An annuity will be presented as the answer to the issue of living too long at some point in the second half of practically any retirement planning seminar held in a hotel conference room, the sort with the complimentary dinner and the upbeat PowerPoint presentations.
There is a certain logic to the pitch. You stop worrying about outliving your money when you give the insurance company a lump sum payment and they guarantee you a fixed monthly check for the rest of your life. income assurance. calmness of mind. The brochures are consistently spotless. The cost structure, the inflation risk, and the fact that an increasing number of retirees have done the arithmetic and determined they can create something better on their own are things that the brochures typically fail to highlight.
| Category | Details |
|---|---|
| Strategy | Replacing or supplementing annuities with income-focused Exchange-Traded Funds (ETFs) |
| Key ETF — Dividend | Schwab US Dividend Equity ETF (SCHD) — exposure to high-dividend companies with capital appreciation potential |
| Key ETF — Covered Call | JPMorgan Equity Premium Income ETF (JEPI) — generates 8%+ income using S&P 500 covered call options; monthly distributions |
| Key ETF — Asset-Backed | Strategy Shares Gold-Hedged Bond ETF (GOLY) — income combined with gold upside exposure |
| Fee Advantage | ETF expense ratios typically near zero vs. annuity administrative fees and commissions of 1–3%+ |
| Tax Advantage | ETF distributions often taxed at lower capital gains rates; annuity payouts taxed as ordinary income |
| Liquidity Advantage | ETFs trade daily — no surrender charges; annuities often lock capital for years with heavy penalties |
| Inflation Hedge | Broad index ETFs (S&P 500 trackers) historically outpace inflation over 10+ year periods |
| Key Risk | ETFs carry market risk — no guaranteed income floor unlike fixed annuities |
| Further Reading | Retirement income strategy analysis at Morningstar Retirement |
Exchange-traded funds, or ETFs, are a tool that they are adopting more and more. In retirement circles, income-focused products that produce consistent cash flow without permanently locking up capital are the category that is receiving the most attention. In this discussion, the JPMorgan Equity Premium Income ETF, or JEPI, has come to serve as a sort of benchmark.
It makes money by selling covered call options on the S&P 500, resulting in monthly payouts that have recently exceeded 8%. When that figure is placed next to a fixed annuity that pays 4% or 5%, anyone who continues to recommend the annuity needs to provide an explanation. It doesn’t always receive one.

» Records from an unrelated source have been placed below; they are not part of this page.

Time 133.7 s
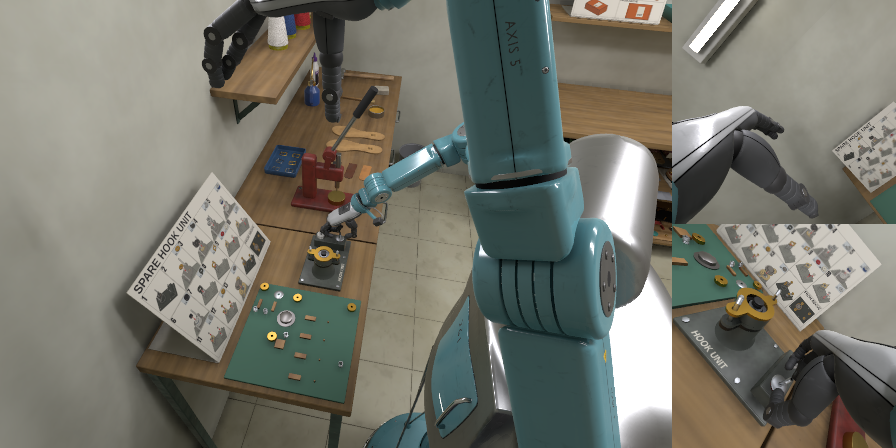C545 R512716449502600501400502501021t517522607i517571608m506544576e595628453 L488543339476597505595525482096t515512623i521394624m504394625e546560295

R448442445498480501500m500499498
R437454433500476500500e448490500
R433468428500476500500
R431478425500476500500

One aspect of the story is the fee disparity, which is greater than most people anticipate. The administration fees, mortality charges, and sales commissions associated with annuities can add up to 2 or 3 percent of total expenses per year. These costs are sometimes stacked on top of one another.
The expense ratio of an ETF such as the Schwab US Dividend Equity ETF (SCHD) is almost nothing. That difference adds up to a truly significant amount in a retirement portfolio designed to last for 20 or 30 years. If those expenses were presented in a single, unambiguous line instead of spread across a dozen distinct disclosure sections that take a legal degree to understand, it’s feasible that some annuity buyers might make alternative choices.
Another layer is added by taxes. When annuity payments arrive, they are taxed as ordinary income, which means they are included in your tax rate along with wages and Social Security. ETF distributions are frequently regarded as qualifying dividends or long-term capital gains, both of which have reduced rates, depending on how they are structured and whether they are maintained in a taxable account.

That difference can be several thousand dollars annually that a retiree in a moderate bracket keeps instead of paying the IRS. Perhaps because it detracts from the annuity’s attractiveness, it is the kind of detail that is left out of the hotel seminar.
The issue of liquidity is important as well, and it often surprises people when they have unforeseen financial needs. If a person needs their principle returned early, deferred annuities usually incur surrender charges, which can be as high as 7 or 8 percent in the early years. Any trading day, an ETF may be sold at market value without incurring any penalties. This flexibility, which is difficult to measure but very easy to feel when you need it, has genuine value for retirees who appreciate being able to respond to a roof replacement or a medical bill without haggling with an insurance company.
It’s difficult to ignore the fact that retirees’ preference for ETFs closely corresponds with the emergence of low-cost brokerage platforms and the broader democratization of financial knowledge. The majority of the information was kept by the annuity salesperson in the hotel conference room a generation ago.
That difference has gotten much smaller. Retirees are making their own estimates, analyzing expense ratios, and comparing yields; some of them are coming to conclusions that the insurance business would rather they didn’t. For those who are truly unable to withstand market volatility, the guaranteed income annuity delivers is significant. However, the ETF argument is more difficult to reject than it always was for people who can accept some fluctuation in their monthly income.